Com mais de 72 milhões de pessoas inadimplentes no país, dados da Serasa mostram que o início do ano aprofunda desigualdades e atinge com mais força a população negra, mais exposta ao crédito caro e à renda instável.
O calendário muda, mas as contas permanecem. Para milhões de brasileiros negros, o fim do ano não representa alívio financeiro nem ponto de recomeço. Pelo contrário: janeiro chega como um mês de pressão, marcado pelo acúmulo de dívidas, contas atrasadas e novas cobranças. Não se trata de um problema individual ou de “falta de planejamento”, mas de um padrão estrutural que combina desigualdade racial, crédito caro e renda insuficiente.

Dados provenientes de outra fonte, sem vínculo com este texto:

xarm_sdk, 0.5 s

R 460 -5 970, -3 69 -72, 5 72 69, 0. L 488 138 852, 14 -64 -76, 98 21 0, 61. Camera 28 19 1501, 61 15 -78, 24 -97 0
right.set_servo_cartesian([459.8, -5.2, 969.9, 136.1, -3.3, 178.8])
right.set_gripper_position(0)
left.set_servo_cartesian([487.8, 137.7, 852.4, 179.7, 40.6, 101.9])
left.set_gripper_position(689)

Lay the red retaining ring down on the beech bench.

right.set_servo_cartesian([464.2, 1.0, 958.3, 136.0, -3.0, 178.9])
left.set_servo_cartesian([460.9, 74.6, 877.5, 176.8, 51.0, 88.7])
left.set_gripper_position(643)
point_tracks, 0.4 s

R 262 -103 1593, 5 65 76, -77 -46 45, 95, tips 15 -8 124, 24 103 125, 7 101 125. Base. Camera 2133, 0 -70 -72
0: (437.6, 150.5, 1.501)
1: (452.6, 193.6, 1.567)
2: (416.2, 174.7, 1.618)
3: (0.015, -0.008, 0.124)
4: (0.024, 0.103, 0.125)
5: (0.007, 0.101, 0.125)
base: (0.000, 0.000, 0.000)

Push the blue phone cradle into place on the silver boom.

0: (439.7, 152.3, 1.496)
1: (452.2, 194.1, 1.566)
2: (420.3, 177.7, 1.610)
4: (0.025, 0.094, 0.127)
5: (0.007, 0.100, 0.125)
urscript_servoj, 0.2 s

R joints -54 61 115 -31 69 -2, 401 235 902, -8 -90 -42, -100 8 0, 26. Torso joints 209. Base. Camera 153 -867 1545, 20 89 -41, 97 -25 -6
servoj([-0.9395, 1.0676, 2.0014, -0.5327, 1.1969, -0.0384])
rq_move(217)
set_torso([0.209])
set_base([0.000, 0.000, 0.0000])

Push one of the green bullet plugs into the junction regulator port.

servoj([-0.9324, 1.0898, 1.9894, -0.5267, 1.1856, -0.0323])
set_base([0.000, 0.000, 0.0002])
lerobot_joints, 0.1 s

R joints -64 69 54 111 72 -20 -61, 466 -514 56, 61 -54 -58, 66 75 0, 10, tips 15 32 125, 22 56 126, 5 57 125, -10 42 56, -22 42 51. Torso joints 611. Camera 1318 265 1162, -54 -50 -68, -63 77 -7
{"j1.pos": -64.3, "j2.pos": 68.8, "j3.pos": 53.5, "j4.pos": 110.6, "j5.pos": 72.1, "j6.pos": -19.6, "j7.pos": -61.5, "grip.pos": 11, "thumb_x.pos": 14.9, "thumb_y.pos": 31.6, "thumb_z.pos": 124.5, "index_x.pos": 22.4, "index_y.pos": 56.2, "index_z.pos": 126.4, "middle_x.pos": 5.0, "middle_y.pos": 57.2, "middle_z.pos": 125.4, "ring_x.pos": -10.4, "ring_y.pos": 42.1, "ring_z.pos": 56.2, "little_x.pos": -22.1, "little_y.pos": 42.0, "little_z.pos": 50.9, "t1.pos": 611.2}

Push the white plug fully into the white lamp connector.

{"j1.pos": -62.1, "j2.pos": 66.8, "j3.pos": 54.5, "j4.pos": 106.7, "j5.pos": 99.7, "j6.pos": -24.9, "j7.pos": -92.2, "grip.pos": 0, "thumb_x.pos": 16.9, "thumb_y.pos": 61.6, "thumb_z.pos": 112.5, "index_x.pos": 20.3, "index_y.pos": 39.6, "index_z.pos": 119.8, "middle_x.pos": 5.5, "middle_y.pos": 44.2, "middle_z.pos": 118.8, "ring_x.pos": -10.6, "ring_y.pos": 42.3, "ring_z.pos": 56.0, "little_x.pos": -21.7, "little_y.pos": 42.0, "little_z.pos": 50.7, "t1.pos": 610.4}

Dados da Serasa indicam que o Brasil encerra o ano com mais de 72 milhões de pessoas inadimplentes. O número costuma crescer nos primeiros meses do ano, especialmente entre janeiro e março, quando despesas concentradas pressionam o orçamento das famílias. O valor médio das dívidas ultrapassa 4,5 mil reais, e os principais responsáveis pela inadimplência seguem sendo cartão de crédito, contas básicas e empréstimos pessoais.
Esse cenário afeta de forma desproporcional a população negra. Segundo o IBGE, pessoas negras têm rendimento médio significativamente menor do que pessoas brancas e estão mais expostas ao trabalho informal e à instabilidade de renda. Isso significa menos margem para absorver gastos extras e menor capacidade de poupança ao longo do ano. Quando chegam as despesas de dezembro e as cobranças de janeiro, o crédito passa a ser a única alternativa para manter o básico.

O fim do ano concentra gastos que não podem ser adiados, como alimentação mais cara, transporte, contas de consumo e, em muitos casos, apoio financeiro a outros membros da família. Em janeiro, entram em cena impostos como IPVA e IPTU, material escolar, matrícula, reajustes de tarifas e serviços essenciais. Para quem vive com orçamento justo, a soma dessas despesas empurra o uso do cartão de crédito e de empréstimos de curto prazo.
O problema é que o crédito disponível para essa parcela da população é, em geral, o mais caro. Dados do Banco Central mostram que o Brasil mantém taxas de juros elevadas para pessoas físicas. Em 2024, os juros do cartão de crédito rotativo ultrapassaram 430 por cento ao ano, enquanto o cheque especial permaneceu acima de 130 por cento. Dívidas assumidas para atravessar o início do ano rapidamente se transformam em compromissos de longo prazo.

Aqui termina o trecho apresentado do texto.